Mixing Silver and Copper cables -- Good or bad??


I have heard from a highly respected retailer that mixing silver interconnects with copper speaker cables is bad -- that you can actually hear the problems at the interface where it switches from silver to copper or vice versa. (what about the copper and/or silver wiring in the amplifier, wouldn't that have an effect as well?) he said one should use all copper or all silver throughtout the system. Is this right? Or is there a balalnce to be had?

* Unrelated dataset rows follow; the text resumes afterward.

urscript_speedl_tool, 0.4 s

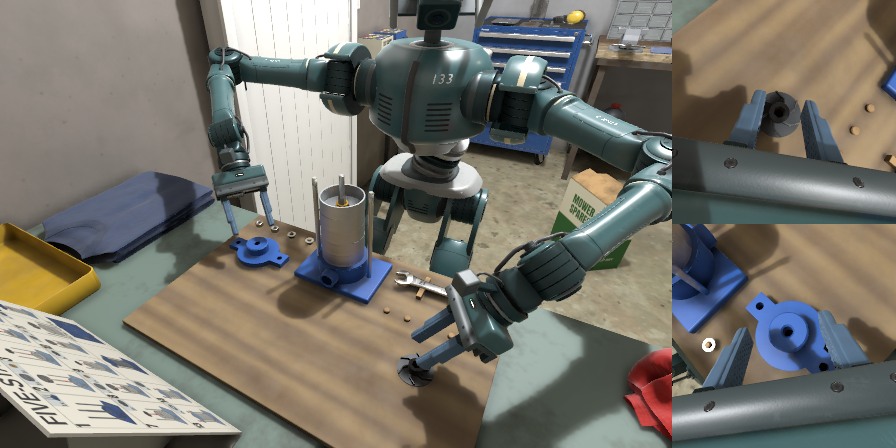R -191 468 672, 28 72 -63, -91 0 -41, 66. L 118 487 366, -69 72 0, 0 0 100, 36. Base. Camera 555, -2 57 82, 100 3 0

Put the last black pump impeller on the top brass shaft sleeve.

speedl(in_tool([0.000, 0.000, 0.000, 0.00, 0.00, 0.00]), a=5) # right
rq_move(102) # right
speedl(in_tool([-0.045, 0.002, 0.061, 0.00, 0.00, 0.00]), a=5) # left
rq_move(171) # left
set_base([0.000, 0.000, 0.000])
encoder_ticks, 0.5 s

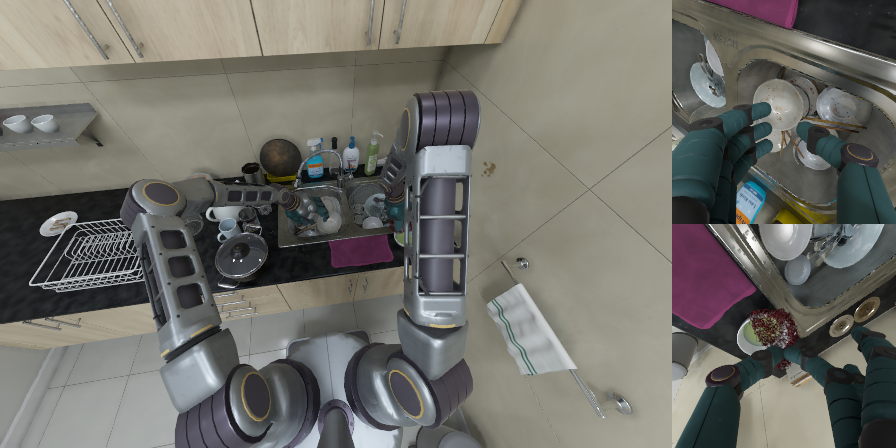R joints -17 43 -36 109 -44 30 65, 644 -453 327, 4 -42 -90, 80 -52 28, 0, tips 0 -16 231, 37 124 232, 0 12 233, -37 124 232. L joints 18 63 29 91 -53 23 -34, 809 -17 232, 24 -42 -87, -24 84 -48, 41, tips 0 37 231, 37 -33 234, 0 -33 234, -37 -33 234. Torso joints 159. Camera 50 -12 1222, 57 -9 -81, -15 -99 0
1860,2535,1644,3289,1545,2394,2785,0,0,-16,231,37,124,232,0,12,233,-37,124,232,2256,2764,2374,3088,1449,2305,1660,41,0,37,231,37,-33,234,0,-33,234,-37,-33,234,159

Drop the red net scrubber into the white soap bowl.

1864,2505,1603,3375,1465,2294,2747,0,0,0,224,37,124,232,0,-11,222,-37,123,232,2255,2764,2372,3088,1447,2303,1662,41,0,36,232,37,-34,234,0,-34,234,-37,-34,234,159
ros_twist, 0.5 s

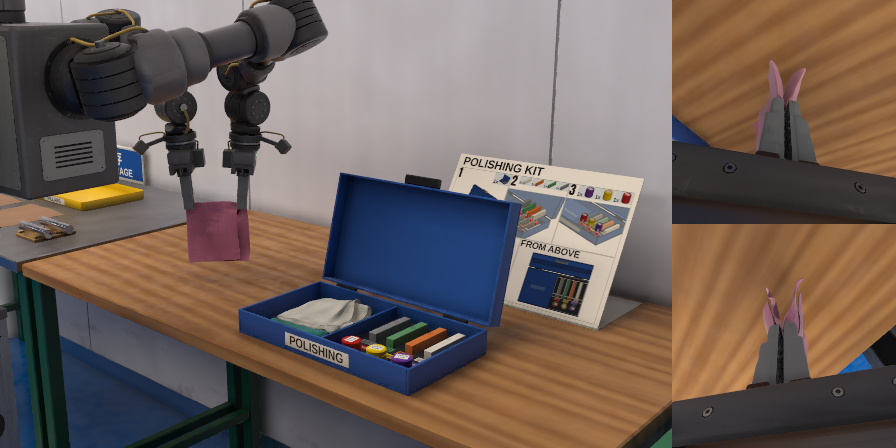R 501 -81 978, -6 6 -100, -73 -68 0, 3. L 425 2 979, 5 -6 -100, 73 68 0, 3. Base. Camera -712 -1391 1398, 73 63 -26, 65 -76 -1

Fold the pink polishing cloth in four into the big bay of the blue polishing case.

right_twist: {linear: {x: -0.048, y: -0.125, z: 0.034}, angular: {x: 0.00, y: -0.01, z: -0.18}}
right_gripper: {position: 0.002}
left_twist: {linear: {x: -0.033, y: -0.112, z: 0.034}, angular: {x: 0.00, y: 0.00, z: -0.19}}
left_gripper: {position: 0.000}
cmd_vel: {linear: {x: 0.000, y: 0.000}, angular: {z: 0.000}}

If a silver IC is noticably superior to a copper one, would that advantage be worth more than the problem casued by the silver IC to copper speaker cable interface in the system?

Finally, if you are bi-wiring or bi-amping a set of speakers, I have heard it could make sense to run silver on the top, and heavier copper on the bottom. Is this correct? Or, as the retailer would suggest, that mixing silver wires with copper wires is the overwhelming no-no?

What has been people's experience mixing silver IC's with copper speaker cables (or vice versa!)? What about silver on the high and copper on the low in bi-wire or bi-amp set-ups? What does theory, practice and experimentation tell us about this?
lotusm50
As noted, this is a highly nebulous area in which only experimentation can typically provide answers. There are no hard & fast rules, although there are perceived generalizations which *do apply a large amount of the time. Trial & error is normally the best approach.
Mixing silver and copper can be a match made in heaven. Realize alot of the cables on the market have a copper conductor with silver on top of the copper.

You can even mix different brands such as using Nordost Vahalla on top and Audio Magic Illusion on the bottom or vice a versa. And in this situation do you not only have different brands but totally different conductors.

I happen to like the silver better on top and the copper on the bottom in most circumstances but not all.
Some of the best cables available use several different types of preciouse metals and alloys to compliment different areas of the frequency spectrum with very good results.You have to experiment and decide what sounds good to you and works best with your components.
So many factors such as what dialetric or what the true resitance is etc make the difference.This claim would make me skeptical as to his other "claims".It's just BS so he has something to say.